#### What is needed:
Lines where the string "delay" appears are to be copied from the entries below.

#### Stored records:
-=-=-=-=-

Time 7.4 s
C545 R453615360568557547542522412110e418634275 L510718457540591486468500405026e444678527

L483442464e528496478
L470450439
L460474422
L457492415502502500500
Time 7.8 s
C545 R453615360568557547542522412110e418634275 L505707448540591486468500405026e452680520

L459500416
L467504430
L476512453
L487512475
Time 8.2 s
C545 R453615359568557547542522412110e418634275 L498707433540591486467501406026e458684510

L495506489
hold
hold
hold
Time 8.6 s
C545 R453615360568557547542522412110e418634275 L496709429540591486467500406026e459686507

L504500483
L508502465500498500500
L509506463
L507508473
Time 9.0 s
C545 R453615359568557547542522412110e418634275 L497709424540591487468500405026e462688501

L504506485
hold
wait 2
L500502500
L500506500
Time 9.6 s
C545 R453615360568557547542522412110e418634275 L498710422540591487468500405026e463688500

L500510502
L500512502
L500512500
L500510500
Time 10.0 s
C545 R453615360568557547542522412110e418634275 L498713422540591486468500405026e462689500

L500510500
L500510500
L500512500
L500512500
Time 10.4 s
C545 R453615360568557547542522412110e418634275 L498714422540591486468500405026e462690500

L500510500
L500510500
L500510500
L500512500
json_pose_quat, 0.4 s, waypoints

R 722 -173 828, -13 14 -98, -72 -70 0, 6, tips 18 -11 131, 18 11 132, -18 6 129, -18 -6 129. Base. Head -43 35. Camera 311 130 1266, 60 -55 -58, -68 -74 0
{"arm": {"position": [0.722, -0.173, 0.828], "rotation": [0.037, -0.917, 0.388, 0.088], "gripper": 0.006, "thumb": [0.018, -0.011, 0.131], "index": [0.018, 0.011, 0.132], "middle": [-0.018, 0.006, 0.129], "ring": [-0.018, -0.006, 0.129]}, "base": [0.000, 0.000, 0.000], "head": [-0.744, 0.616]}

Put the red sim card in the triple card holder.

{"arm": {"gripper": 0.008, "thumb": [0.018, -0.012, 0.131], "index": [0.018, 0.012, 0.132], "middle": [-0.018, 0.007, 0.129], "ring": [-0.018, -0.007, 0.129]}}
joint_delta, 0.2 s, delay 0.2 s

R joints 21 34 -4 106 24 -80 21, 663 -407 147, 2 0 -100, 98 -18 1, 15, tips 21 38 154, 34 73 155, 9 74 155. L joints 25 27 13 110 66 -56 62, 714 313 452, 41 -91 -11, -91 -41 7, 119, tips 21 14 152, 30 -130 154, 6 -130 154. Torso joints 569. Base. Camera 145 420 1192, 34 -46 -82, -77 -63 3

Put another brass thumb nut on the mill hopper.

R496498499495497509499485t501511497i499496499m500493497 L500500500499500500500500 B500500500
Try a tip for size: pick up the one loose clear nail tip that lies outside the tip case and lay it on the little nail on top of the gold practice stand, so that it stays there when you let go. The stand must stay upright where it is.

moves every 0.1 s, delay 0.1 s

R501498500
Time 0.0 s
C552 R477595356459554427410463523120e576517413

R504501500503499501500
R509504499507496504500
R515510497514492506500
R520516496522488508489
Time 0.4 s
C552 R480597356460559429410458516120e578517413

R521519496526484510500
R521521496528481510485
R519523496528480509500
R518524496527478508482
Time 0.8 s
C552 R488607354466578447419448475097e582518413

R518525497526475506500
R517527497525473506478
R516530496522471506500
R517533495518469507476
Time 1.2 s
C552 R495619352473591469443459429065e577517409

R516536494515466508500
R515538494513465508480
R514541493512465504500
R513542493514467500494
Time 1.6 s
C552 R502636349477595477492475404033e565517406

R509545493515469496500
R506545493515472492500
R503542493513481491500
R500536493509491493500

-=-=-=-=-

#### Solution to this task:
joint_delta, 0.2 s, delay 0.2 s
moves every 0.1 s, delay 0.1 s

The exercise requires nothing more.